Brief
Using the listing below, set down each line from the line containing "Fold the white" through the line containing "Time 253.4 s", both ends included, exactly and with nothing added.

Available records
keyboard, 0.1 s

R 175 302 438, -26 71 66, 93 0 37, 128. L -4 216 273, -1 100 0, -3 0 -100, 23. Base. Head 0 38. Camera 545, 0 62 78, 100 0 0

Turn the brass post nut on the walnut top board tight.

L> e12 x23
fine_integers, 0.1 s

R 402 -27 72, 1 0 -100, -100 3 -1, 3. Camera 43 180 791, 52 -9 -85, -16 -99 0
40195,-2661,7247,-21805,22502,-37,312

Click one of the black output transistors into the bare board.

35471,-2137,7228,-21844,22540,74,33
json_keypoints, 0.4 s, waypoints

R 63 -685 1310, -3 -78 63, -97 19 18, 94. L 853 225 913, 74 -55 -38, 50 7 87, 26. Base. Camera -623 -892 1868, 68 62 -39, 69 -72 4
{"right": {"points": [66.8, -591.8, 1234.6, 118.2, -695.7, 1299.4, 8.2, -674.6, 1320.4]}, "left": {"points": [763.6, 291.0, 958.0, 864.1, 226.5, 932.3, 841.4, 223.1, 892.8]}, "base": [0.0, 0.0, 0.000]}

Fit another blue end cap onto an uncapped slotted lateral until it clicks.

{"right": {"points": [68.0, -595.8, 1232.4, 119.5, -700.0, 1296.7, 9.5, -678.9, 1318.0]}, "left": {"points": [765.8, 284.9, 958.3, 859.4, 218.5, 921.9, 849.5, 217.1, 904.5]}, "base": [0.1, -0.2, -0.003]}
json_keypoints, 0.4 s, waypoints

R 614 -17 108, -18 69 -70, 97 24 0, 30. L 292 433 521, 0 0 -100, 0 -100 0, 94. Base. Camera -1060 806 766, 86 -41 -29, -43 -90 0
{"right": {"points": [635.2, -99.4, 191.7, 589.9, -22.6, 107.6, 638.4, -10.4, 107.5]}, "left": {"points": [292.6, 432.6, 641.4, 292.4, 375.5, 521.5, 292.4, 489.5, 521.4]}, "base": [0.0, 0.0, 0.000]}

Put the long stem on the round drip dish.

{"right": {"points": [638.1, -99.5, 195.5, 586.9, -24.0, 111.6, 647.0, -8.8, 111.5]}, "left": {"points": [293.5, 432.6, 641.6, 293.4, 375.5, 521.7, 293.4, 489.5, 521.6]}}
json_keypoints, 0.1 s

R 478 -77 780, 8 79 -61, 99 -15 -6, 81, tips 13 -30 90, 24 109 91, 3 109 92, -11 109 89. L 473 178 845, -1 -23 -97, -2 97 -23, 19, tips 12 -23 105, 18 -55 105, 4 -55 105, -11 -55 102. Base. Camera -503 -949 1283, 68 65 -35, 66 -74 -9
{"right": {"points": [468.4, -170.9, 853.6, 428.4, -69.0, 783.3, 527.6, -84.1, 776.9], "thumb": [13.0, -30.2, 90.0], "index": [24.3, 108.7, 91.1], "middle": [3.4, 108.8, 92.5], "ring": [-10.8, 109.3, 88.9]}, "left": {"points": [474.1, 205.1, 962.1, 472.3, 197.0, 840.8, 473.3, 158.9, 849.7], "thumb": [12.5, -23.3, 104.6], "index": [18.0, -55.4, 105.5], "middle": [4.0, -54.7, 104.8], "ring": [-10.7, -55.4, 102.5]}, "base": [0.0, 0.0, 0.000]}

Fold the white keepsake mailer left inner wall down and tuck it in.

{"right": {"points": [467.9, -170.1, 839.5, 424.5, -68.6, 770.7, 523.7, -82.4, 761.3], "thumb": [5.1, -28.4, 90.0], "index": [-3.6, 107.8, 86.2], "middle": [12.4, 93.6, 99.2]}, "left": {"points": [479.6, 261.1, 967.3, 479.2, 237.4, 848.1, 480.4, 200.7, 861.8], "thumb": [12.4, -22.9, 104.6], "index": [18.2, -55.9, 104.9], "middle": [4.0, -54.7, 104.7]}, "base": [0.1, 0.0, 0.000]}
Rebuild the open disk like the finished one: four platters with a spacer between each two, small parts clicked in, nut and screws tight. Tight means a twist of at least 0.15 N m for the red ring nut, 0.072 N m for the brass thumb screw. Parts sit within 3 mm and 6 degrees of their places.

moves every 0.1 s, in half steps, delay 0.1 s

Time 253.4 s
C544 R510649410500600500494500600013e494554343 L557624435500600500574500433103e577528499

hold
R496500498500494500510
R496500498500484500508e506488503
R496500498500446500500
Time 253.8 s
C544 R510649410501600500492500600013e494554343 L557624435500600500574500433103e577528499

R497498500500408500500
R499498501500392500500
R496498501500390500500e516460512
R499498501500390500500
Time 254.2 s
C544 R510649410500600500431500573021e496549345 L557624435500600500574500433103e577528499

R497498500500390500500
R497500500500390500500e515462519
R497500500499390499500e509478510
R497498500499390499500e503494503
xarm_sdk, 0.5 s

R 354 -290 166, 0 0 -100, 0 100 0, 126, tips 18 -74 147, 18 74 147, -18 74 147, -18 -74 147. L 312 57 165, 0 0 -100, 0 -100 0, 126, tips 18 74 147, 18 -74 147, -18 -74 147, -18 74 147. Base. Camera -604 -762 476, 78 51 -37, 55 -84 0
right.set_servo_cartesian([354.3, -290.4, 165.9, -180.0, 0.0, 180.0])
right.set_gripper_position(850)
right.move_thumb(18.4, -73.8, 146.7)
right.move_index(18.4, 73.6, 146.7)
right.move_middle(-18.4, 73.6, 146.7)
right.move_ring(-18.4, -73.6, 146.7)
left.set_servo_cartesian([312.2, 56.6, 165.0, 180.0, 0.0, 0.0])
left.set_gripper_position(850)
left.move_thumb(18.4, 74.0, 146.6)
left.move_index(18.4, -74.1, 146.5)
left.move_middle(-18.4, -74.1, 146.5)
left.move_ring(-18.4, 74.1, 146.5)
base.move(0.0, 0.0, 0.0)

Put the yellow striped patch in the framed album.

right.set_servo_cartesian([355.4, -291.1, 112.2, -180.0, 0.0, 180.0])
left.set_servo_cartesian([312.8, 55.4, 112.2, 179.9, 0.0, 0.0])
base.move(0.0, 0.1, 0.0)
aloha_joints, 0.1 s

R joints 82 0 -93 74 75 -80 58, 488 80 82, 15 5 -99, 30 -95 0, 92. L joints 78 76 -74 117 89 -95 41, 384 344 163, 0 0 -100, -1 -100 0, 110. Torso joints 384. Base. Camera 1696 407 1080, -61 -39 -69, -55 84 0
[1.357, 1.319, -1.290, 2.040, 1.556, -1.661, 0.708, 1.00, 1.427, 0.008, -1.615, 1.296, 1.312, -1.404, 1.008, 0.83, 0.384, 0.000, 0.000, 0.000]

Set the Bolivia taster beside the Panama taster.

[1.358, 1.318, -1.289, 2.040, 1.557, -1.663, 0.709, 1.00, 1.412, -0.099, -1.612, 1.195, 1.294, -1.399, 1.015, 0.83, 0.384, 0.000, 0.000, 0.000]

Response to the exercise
Fold the white keepsake mailer left inner wall down and tuck it in.

{"right": {"points": [467.9, -170.1, 839.5, 424.5, -68.6, 770.7, 523.7, -82.4, 761.3], "thumb": [5.1, -28.4, 90.0], "index": [-3.6, 107.8, 86.2], "middle": [12.4, 93.6, 99.2]}, "left": {"points": [479.6, 261.1, 967.3, 479.2, 237.4, 848.1, 480.4, 200.7, 861.8], "thumb": [12.4, -22.9, 104.6], "index": [18.2, -55.9, 104.9], "middle": [4.0, -54.7, 104.7]}, "base": [0.1, 0.0, 0.000]}
Rebuild the open disk like the finished one: four platters with a spacer between each two, small parts clicked in, nut and screws tight. Tight means a twist of at least 0.15 N m for the red ring nut, 0.072 N m for the brass thumb screw. Parts sit within 3 mm and 6 degrees of their places.

moves every 0.1 s, in half steps, delay 0.1 s

Time 253.4 s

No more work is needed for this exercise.